Use money to lobby politicians into banning modified cars and eventually have speed governors at 80 mph

I guess I'd bribe politicians to ban movement in 3 dimensional space. That'd piss off everyone in the car community, and 99% of everyone else.
>tfw everyone is a felon

Mfw moving though 4 dimensional space/time

Buy all the 911 classics I can find and sell them at a ridiculously high price.

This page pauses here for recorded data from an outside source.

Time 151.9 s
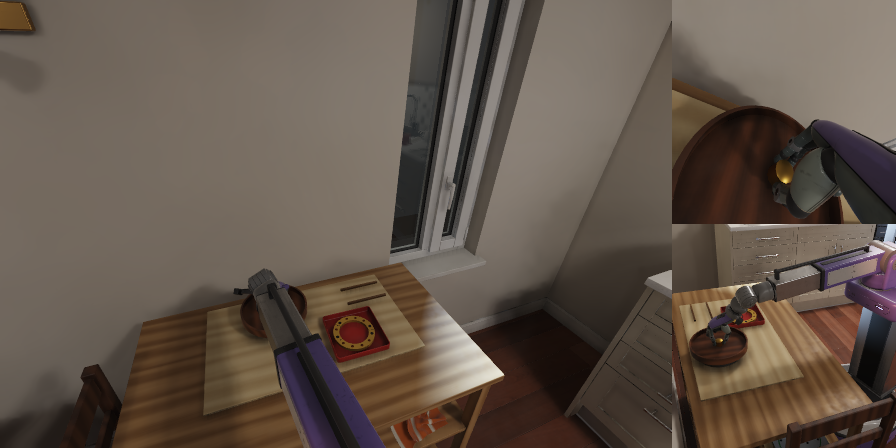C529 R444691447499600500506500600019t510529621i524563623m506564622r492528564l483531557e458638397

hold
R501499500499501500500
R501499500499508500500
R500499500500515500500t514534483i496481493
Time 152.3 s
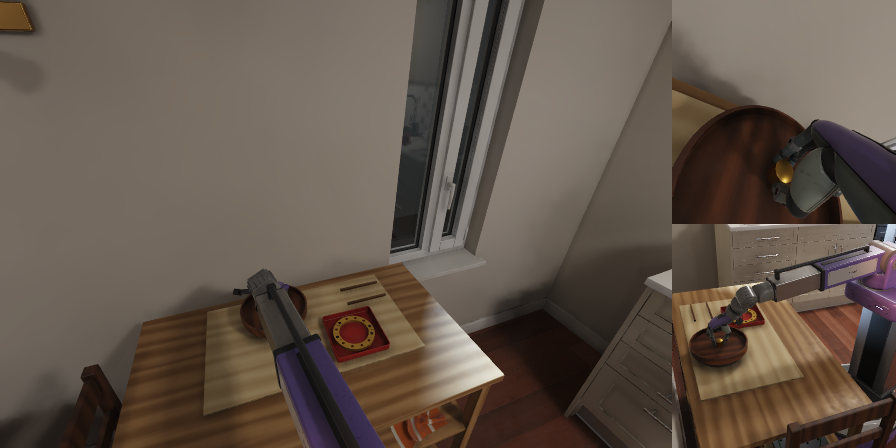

>keep the box humid as shit and put in a bunch of mice so that everyone is forced to watch it rust away

You sick bastard.

Buy up as much of the polular Veeky Forums cars in the used market as possible
Laser CUT, not etch mlp designs all over them in every nook and cranny possible including the frame, resell on craigslist

Honda Civic

>Buy all r34 GTRs I can
>Inform the public I intend to establish R34 dealerships around the United States in 2024
>Hire film crew
>Buy cargo ship
>If theres money for it leftover, put paul walker skyline paintjobs on them.
>Do continuous dumps of r34 skylines into deep, unexplorable waters at random places in the ocean over a continuous period of a couple years leading up to 2024.
>January 1, 2024 rolls around. Release montage on my dealership networks website that just shows footage of all 12,000 R34 GTRs ever made into the ocean, with 'See You Again' by Wiz Khalifa playing in the background.